Friday, March 4, 2011

U.S. jobless rate falls to 8.9%, California's dips


A man checks job listings in New York. U.S. employers have added 192,000 jobs


The U.S. jobless rate unexpectedly fell to 8.9 percent, the lowest in almost two years, and employers added 192,000 jobs in a sign of growing confidence in the recovery, the Labor Department reported Friday.

Meanwhile, California's unemployment rate dipped slightly to 12.4 percent in January, the state Employment Development Department said.

The state reported a 12.5 percent unemployment rate in December. California's jobless rate has been at or above 12 percent for 17 months.

California added 12,500 nonfarm jobs in January, bringing the state's total to nearly 14 million. Gains were seen in five of 11 sectors surveyed, including construction, manufacturing and government. Education and financial, health and business services reported job losses.

Even with the slight drop in the unemployment rate, more than 2.2 million Californians remain out of work.

The nationwide increase in payrolls partly reflected a return to more seasonable weather and followed a 63,000 gain in January, Labor Department figures showed. The median estimate in a Bloomberg News survey of economists was for an addition of 196,000 jobs last month.

Manufacturing, construction and transportation were among industries adding workers, underscoring Federal Reserve Chairman Ben Bernanke's testimony to Congress this week that there are "grounds for optimism" about improvements in the labor market. Employment growth is giving Americans the means to keep spending at retailers such as J.C. Penney Co. and Macy's Inc.

"The economy has been clawing its way back up the side of the mountain for the better part of a year and these numbers are consistent with that," Paul O'Neill, a special adviser to Blackstone Group LP and a former Treasury secretary, said in an interview with Bloomberg Television. "Where we are is the process of natural healing of our economy."

The unemployment rate was projected to rise to 9.1 percent from 9 percent, according to the survey median.
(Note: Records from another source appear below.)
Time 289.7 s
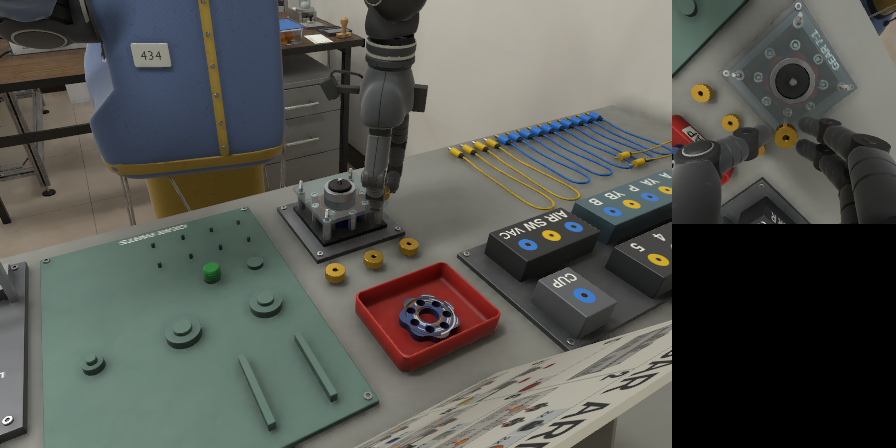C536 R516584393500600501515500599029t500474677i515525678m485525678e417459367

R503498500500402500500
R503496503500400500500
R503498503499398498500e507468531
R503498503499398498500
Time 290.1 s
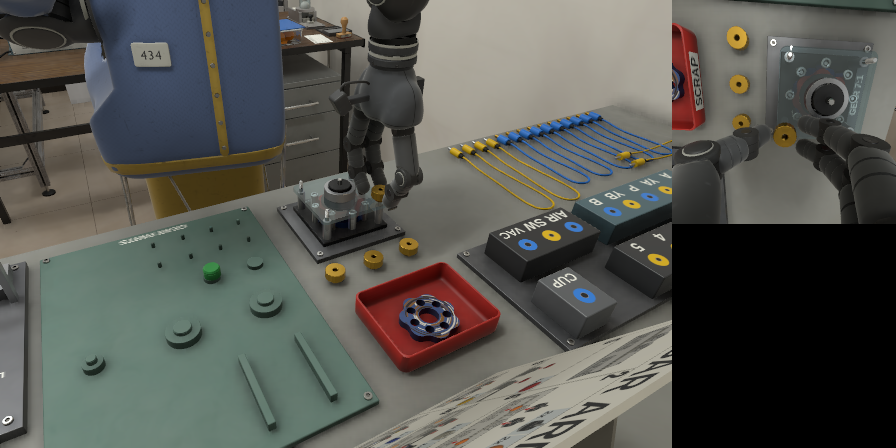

The number of unemployed fell by 190,000, and those employed rose by 250,000. The size of the labor force increased by 60,000.

Some U.S. companies are ramping up hiring. Intel Corp. in Santa Clara and Home Depot Inc. announced plans last month to hire thousands of workers.

President Obama last week told the first meeting of his panel of outside economic advisers that the United States must deal with stubbornly high unemployment even as the recovery is well under way.

"We still have a ways to go," Labor Secretary Hilda Solis said in an interview Friday with Bloomberg Television. "We still have a lot of people who need jobs."

Last month's increase in payrolls was the biggest since May. If sustained, that pace would reduce the unemployment rate to 6.9 percent by November 2012, when Obama faces re-election, said Guy LeBas, chief fixed-income strategist at Janney Montgomery Scott LLC. The rate was 7.8 percent when Obama took office in January 2009.